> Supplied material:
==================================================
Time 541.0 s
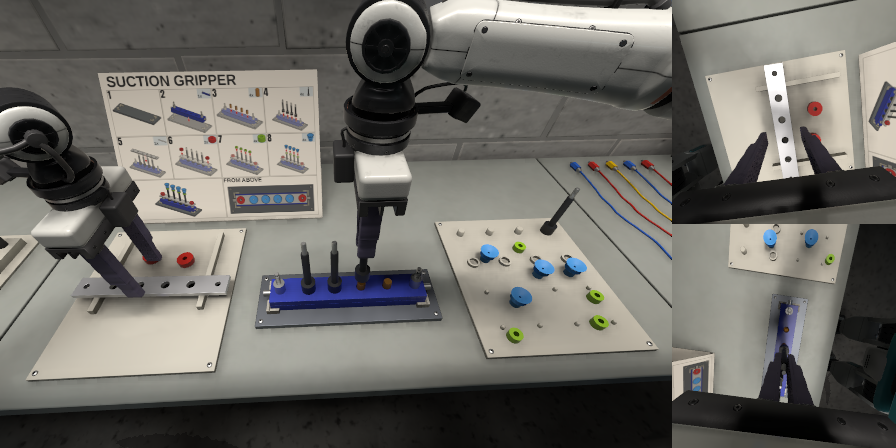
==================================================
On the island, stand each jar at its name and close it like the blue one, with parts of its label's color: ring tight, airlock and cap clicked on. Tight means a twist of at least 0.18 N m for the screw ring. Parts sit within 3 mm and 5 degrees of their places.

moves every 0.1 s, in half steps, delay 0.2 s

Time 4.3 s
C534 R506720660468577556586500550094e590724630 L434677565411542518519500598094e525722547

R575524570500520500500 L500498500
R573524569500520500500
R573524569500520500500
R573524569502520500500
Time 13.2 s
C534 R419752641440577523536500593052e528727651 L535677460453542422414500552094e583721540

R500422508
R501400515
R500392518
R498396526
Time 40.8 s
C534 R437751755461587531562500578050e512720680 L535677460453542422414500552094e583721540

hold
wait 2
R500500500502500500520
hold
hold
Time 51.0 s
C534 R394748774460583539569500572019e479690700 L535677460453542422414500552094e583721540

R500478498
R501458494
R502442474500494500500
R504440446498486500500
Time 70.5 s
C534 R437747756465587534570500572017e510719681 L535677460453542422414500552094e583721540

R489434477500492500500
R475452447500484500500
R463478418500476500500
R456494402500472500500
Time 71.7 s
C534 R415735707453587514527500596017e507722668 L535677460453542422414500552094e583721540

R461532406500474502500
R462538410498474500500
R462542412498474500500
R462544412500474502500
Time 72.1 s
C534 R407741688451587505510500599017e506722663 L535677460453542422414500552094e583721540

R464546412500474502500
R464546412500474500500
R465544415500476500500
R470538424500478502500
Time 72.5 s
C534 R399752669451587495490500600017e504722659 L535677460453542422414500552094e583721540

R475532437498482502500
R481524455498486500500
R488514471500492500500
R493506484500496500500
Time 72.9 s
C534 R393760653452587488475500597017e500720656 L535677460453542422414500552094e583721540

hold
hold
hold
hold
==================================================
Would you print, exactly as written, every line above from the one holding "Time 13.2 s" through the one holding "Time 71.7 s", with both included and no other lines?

Time 13.2 s
C534 R419752641440577523536500593052e528727651 L535677460453542422414500552094e583721540

R500422508
R501400515
R500392518
R498396526
Time 40.8 s
C534 R437751755461587531562500578050e512720680 L535677460453542422414500552094e583721540

hold
wait 2
R500500500502500500520
hold
hold
Time 51.0 s
C534 R394748774460583539569500572019e479690700 L535677460453542422414500552094e583721540

R500478498
R501458494
R502442474500494500500
R504440446498486500500
Time 70.5 s
C534 R437747756465587534570500572017e510719681 L535677460453542422414500552094e583721540

R489434477500492500500
R475452447500484500500
R463478418500476500500
R456494402500472500500
Time 71.7 s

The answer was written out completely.